Members of the American Federation of Government Employees Union (AFGE) local chapter lined the sidewalks outside the Marion VA Thursday protesting what they say is unpreparedness by the VA in the midst of the COVID-19 pandemic.

According to Linda Rademaker, AFGE Local 1020 president, employees at the VA are not being given the necessary personal protective equipment (PPE) to keep them and their patients safe from the spread of the coronavirus.

“We need N95 masks available to us every day,” Rademaker said. “We should not be forced to put our (surgical) masks in a paper bag and store it until the next day. A clean mask protects the veterans as well.”

At the start of the COVID crisis, Rademaker claims the locks to the PPE closet were changed and only the director, the logistics chief and a police officer were given a key.

“If we need to get something out of that closet it's a half hour process at best,” Rademaker said. “We want our keys back.”

Mary Woods, a registered nurse at the VA, said that on April 1 a fellow nurse was told to remove the N95 mask she had bought for herself, despite the fact that the nurse suffered from asthma.
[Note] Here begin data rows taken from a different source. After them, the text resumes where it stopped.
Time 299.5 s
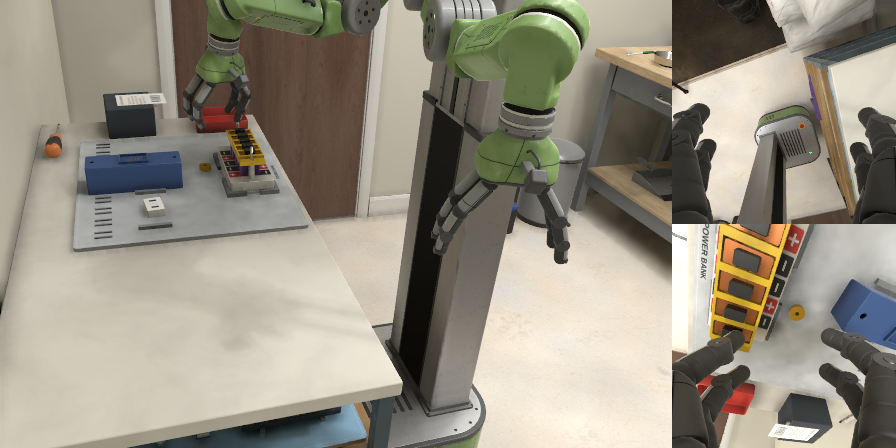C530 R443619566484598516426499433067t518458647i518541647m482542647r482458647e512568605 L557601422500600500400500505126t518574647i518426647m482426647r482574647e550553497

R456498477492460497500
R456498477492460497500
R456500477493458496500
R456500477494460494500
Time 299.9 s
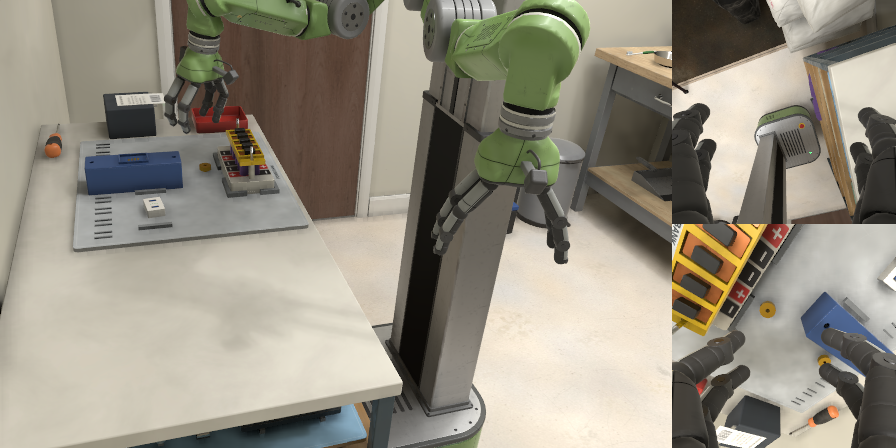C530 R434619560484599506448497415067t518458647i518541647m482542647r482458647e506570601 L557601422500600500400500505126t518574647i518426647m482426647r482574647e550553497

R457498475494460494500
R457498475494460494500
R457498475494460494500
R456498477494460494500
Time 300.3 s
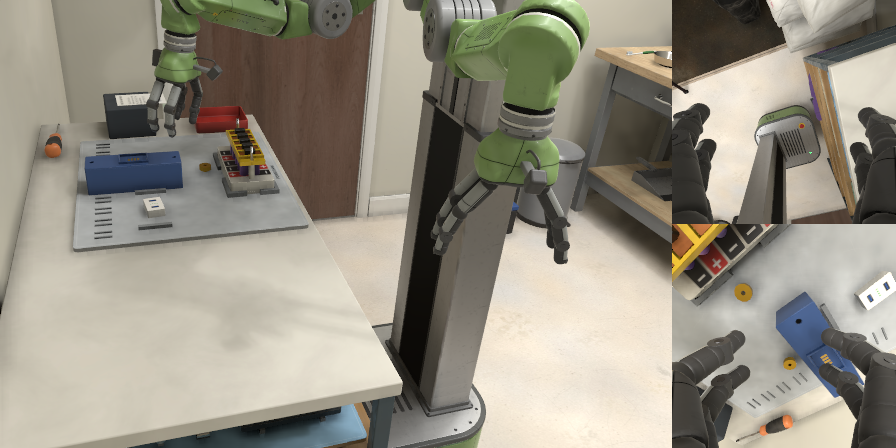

“We weren’t allowed to wear masks in the hallways because they said it made us look like we were scared or sick,” Woods said. “Then the next day they said we must wear a mask, just not the N95s, just the little cloth ones.”

Wendell Grissell, a housekeeper at the VA and a Marine Corps Veteran, stood among those protesting without a mask.

“We all work close proximity to veterans and sometimes we don't have adequate PPE to protect each and every one of us,” Grissell said. “That's why I'm standing here without a mask. It's time to protest and speak up and hopefully it will make a change and we will be able to get the stuff we need.”

In addition to issues with PPE, Rademaker said she has received repeated complaints about delayed reasonable accommodation for employees that are sick and qualify to work from home.

Many employees of the VA Muncie and Peru community based outpatient clinics (CBOC) were reassigned to the Marion VA, adding an extra hour or more of driving for some employees, Rademaker said, without any compensation.

“We’re government workers. We are here taking care of veterans, and we shouldn’t be treated this way,” Rademaker said.

Management has been notified both verbally and in writing of each issue, according to Rademaker, and she said none of the issues have been resolved.

“The lack of VA top leadership combined with their deliberate refusal to engage with the employees' representatives has left our VA workers, veterans and their families more vulnerable to contracting the coronavirus,” Rademaker said.

VA representatives did not respond to the Chronicle-Tribune's request for comment as of deadline Thursday.